All’interno dell’Italia, settori della politica e dell’imprenditoria lo accusano di voler costruire uno “Stato nello Stato”: l’ENI, con il suo potere economico e mediatico (anche attraverso il quotidiano Il Giorno), diventa un centro di influenza autonoma. Quando il suo aereo esplode, nel 1962, Mattei è all’apice del potere. Sta negoziando nuovi accordi con l’Algeria indipendente e ha in programma un viaggio in URSS.
Molti, troppi, avevano interesse a fermarlo.
Un’inchiesta che non doveva nascere
Le prime indagini sull’incidente si muovono tra omissioni e incongruenze. Gli esperti dell’Aeronautica non trovano residui di esplosivo, ma non effettuano neppure analisi approfondite sui frammenti dell’aereo. Alcuni componenti del velivolo vengono dispersi, altri smaltiti senza autorizzazione.

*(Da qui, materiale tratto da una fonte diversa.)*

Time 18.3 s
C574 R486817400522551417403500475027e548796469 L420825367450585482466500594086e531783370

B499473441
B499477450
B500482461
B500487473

Le testimonianze di chi vide l’esplosione in cielo vengono archiviate. Eppure, il sospetto cresce. Nel 1963 il giornalista Fulvio Bellini pubblica un’inchiesta dal titolo Enrico Mattei è stato assassinato. È la prima volta che qualcuno lo scrive apertamente. Nel decennio successivo, il caso diventa simbolo di un’Italia che non vuole guardare nei propri archivi. Un Paese che, tra boom economico e Guerra Fredda, preferisce l’oblio alla verità.
Il simbolo di un’Italia che cercava autonomia
Mattei non era un santo, ma era un innovatore politico. Credeva che lo Stato potesse competere con il capitale privato e che la ricchezza pubblica dovesse servire a liberare il Paese dalla sudditanza energetica. Nel suo modello, l’impresa pubblica non era burocrazia, ma strumento di potere strategico. Questo lo poneva in rotta di collisione non solo con le grandi compagnie internazionali, ma anche con parte della classe dirigente italiana, più incline al compromesso atlantico che alla sfida mediterranea. Il suo carisma era tale da superare gli steccati ideologici: laici e cattolici, liberali e socialisti, tutti riconoscevano in lui un manager di Stato dotato di visione globale. La sua morte, improvvisa e misteriosa, segna la fine di quella stagione di ambizione nazionale. E apre la strada a un decennio di ombre, dove il potere si mescola al segreto e la verità diventa un bene raro.